How does a tick-borne encephalitis bite manifest in humans? - briefly
The bite initiates a flu‑like prodrome with fever, fatigue, headache and muscle aches. If the virus reaches the central nervous system, patients develop meningitis, encephalitis or meningoencephalitis, presenting with neck stiffness, confusion, seizures and, in severe cases, paralysis.
How does a tick-borne encephalitis bite manifest in humans? - in detail
Tick‑borne encephalitis (TBE) infection begins after a bite from an infected Ixodes tick. The virus is introduced into the skin and then spreads systemically, producing a biphasic illness in most patients.
Incubation
The interval between the bite and the first symptoms ranges from 4 to 28 days, most commonly 7–14 days. During this period the virus replicates in the dermal and lymphatic tissues without causing noticeable effects.
First (prodromal) phase
When viremia reaches the bloodstream, patients experience a sudden onset of nonspecific signs:
- fever (38–40 °C)
- headache
- malaise
- muscle aches
- nausea or vomiting
- sometimes a mild, transient rash at the bite site
These manifestations last 2–7 days and may resolve spontaneously, giving the impression of recovery.
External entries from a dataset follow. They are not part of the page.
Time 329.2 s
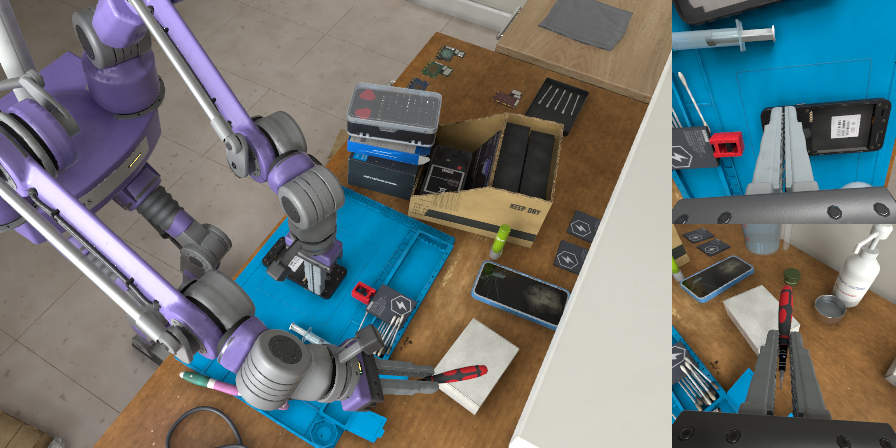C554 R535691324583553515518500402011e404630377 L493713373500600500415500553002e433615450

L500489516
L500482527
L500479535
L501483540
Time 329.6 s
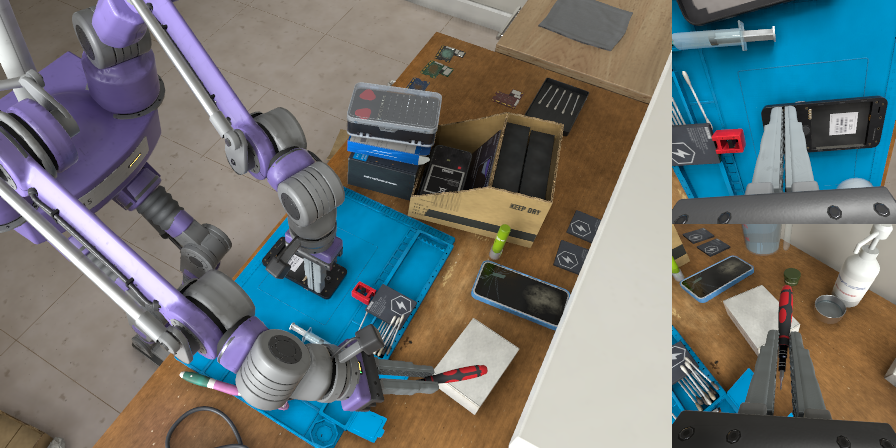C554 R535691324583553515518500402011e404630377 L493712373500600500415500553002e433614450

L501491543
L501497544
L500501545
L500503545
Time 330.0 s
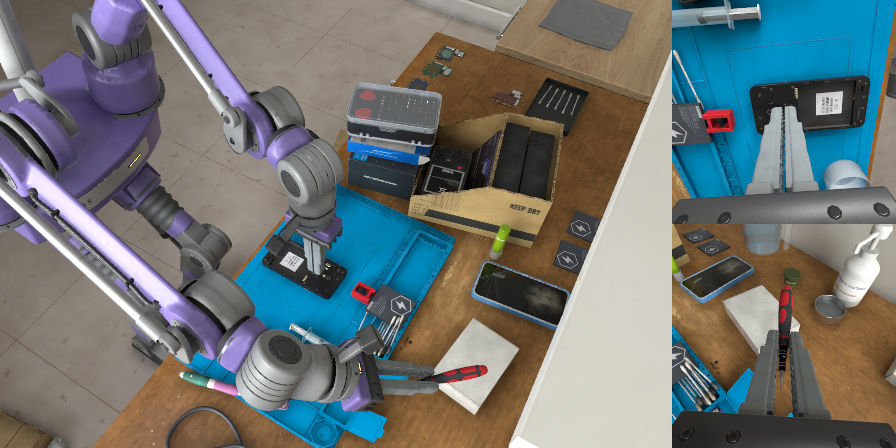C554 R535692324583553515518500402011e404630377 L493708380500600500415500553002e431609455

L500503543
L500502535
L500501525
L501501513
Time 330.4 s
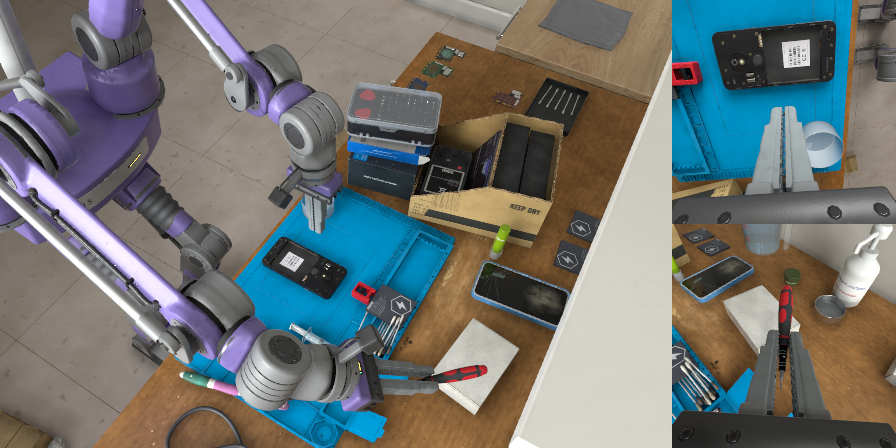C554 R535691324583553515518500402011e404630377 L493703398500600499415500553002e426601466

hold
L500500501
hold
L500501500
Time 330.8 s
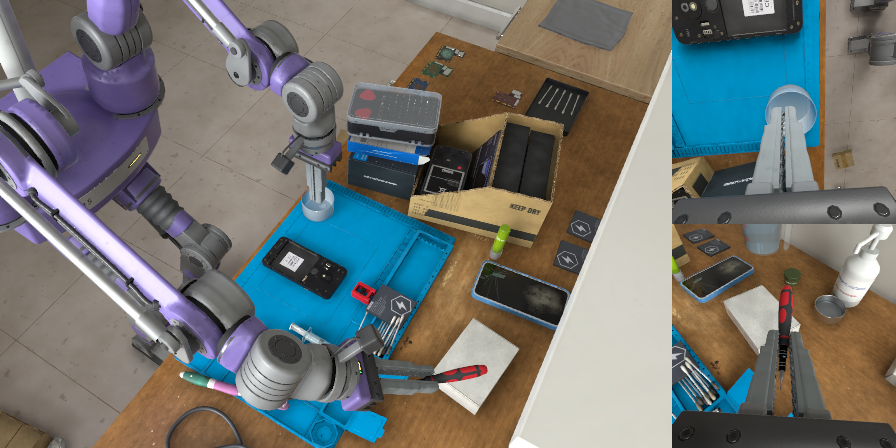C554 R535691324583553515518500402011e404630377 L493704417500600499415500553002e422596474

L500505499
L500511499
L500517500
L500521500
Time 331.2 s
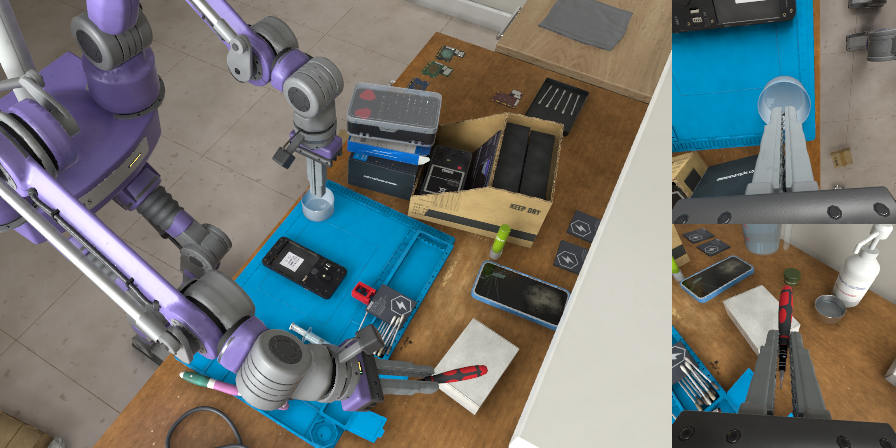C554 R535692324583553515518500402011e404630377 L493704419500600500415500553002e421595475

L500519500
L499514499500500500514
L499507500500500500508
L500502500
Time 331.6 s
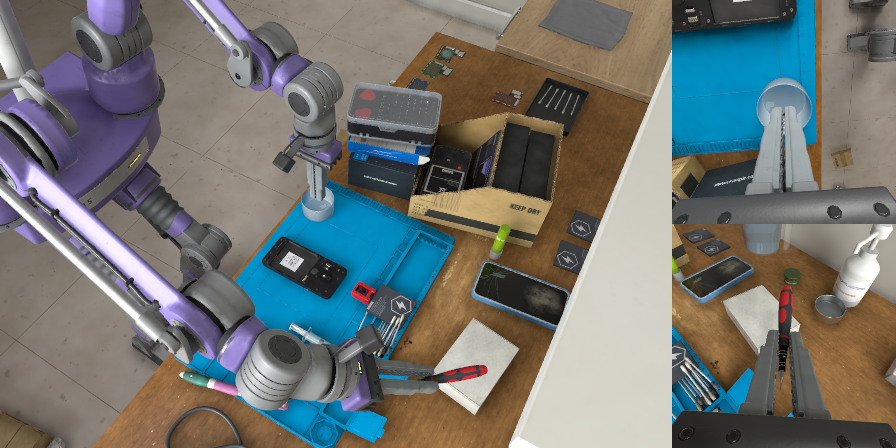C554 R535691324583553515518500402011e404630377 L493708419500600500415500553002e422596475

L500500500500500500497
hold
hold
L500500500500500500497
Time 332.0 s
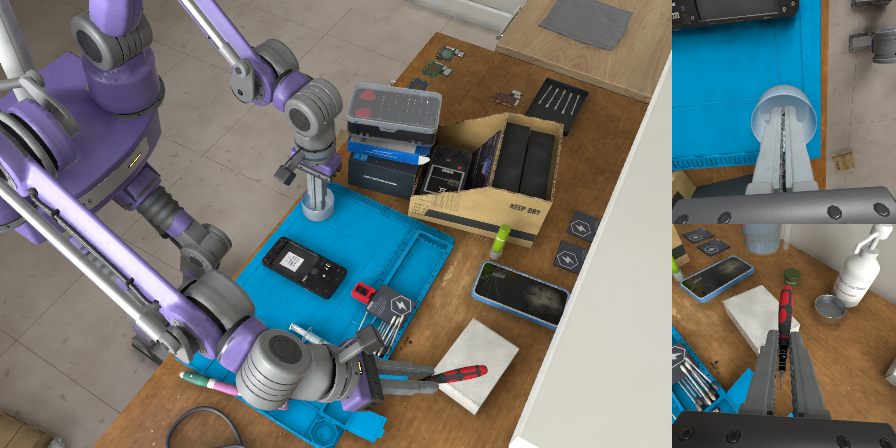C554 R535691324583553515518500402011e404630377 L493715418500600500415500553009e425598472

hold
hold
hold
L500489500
Second (neurological) phase
After a brief asymptomatic interval (often 1–5 days), the virus penetrates the central nervous system. Neurological involvement presents as one of three patterns:
- Meningitis – neck stiffness, photophobia, mild mental confusion, elevated cerebrospinal fluid (CSF) white‑cell count with lymphocytic predominance.
- Meningoencephalitis – altered consciousness, disorientation, seizures, focal neurological deficits (e.g., weakness, ataxia), cranial nerve palsies.
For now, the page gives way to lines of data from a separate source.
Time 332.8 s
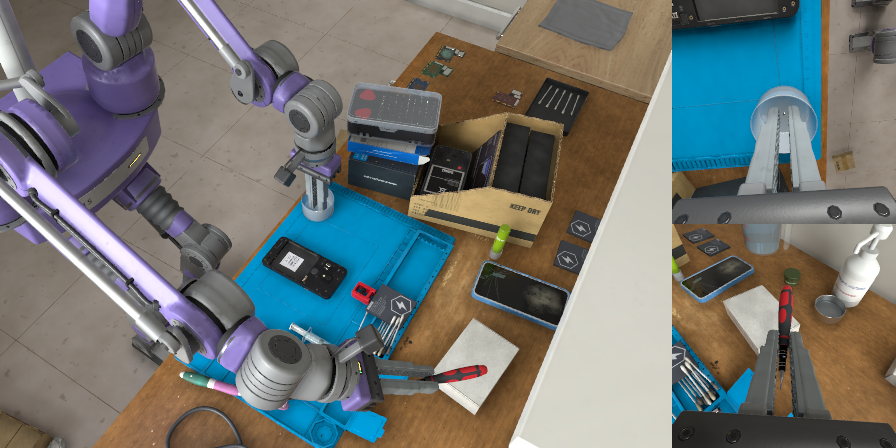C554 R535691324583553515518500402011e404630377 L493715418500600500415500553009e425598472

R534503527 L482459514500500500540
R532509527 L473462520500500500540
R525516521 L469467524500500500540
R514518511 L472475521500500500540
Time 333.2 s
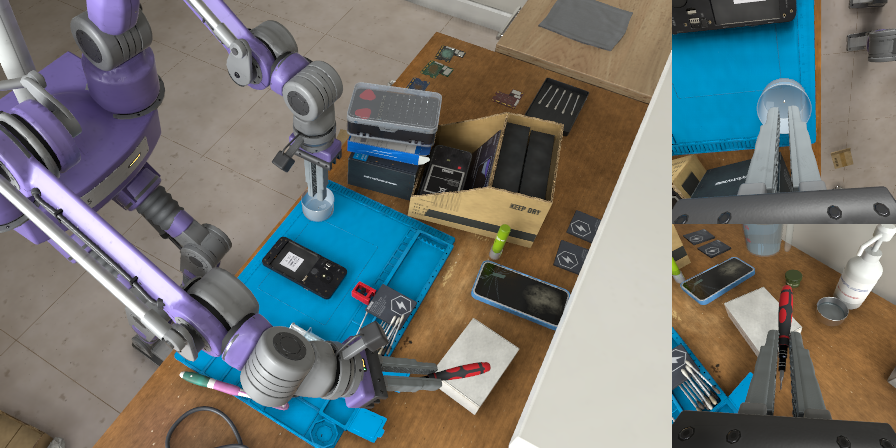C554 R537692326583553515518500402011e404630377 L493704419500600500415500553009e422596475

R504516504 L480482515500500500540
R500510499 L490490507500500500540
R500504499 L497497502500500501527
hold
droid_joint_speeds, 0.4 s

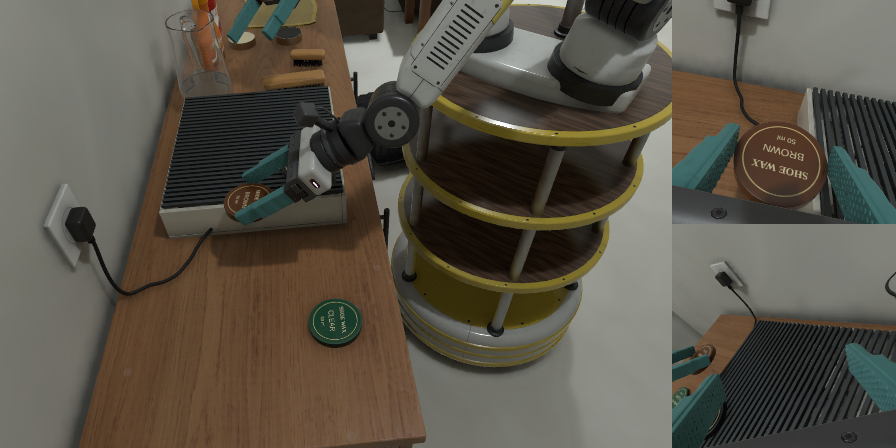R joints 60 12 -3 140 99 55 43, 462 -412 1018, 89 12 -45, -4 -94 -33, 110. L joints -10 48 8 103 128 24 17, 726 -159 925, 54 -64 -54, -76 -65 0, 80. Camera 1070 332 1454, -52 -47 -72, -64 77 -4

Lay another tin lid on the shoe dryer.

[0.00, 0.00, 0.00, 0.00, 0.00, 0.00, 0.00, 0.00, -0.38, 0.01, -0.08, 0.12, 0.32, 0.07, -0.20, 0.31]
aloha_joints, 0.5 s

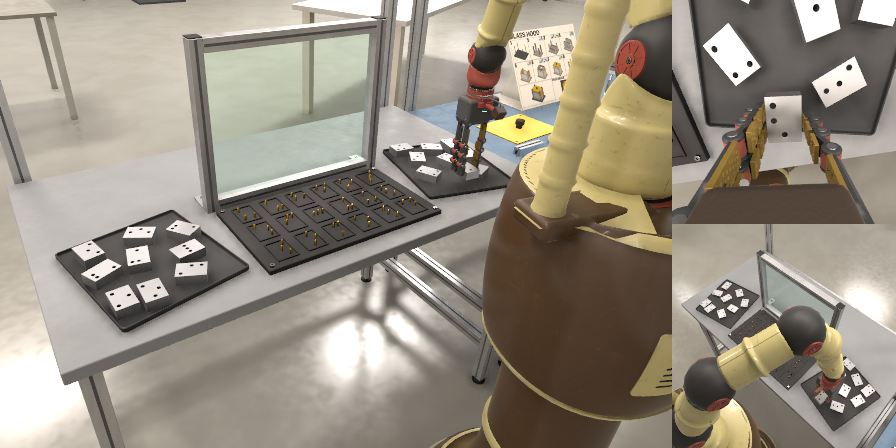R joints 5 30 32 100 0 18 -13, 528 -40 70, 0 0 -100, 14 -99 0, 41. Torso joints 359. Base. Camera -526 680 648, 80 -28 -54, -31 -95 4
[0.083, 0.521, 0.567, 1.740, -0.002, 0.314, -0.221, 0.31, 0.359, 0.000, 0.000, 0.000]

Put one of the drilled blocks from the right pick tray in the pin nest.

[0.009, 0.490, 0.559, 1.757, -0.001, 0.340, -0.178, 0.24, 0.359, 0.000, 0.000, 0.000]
- Myelitis – flaccid or spastic paralysis, sensory level, bladder dysfunction, often combined with encephalitic signs.
Symptoms may overlap; severe cases can progress to coma, respiratory failure, or long‑term sequelae such as persistent motor deficits, cognitive impairment, or epilepsy.
Laboratory findings
- CSF: pleocytosis (100–500 cells/µL), protein elevation, normal glucose.
- Serum and CSF: TBE‑specific IgM detectable within the first week of the neurological phase; IgG appears later.
- PCR for viral RNA is rarely positive after the prodromal stage.
Differential considerations
The clinical picture can resemble bacterial meningitis, other viral encephalitides (e.g., West Nile, herpes simplex), and Lyme neuroborreliosis. Distinguishing features include the biphasic course, absence of bacterial pathogens in CSF culture, and serologic confirmation of TBE virus.
Outcome
Mortality ranges from 1 % to 5 % in Europe, higher in eastern strains. Approximately 30 % of survivors retain some neurological impairment, most often related to motor function.
Prompt recognition of the two‑stage pattern and appropriate supportive care, including management of seizures, intracranial pressure, and respiratory support, improve prognosis. No specific antiviral therapy exists; prevention relies on tick avoidance and vaccination in endemic regions.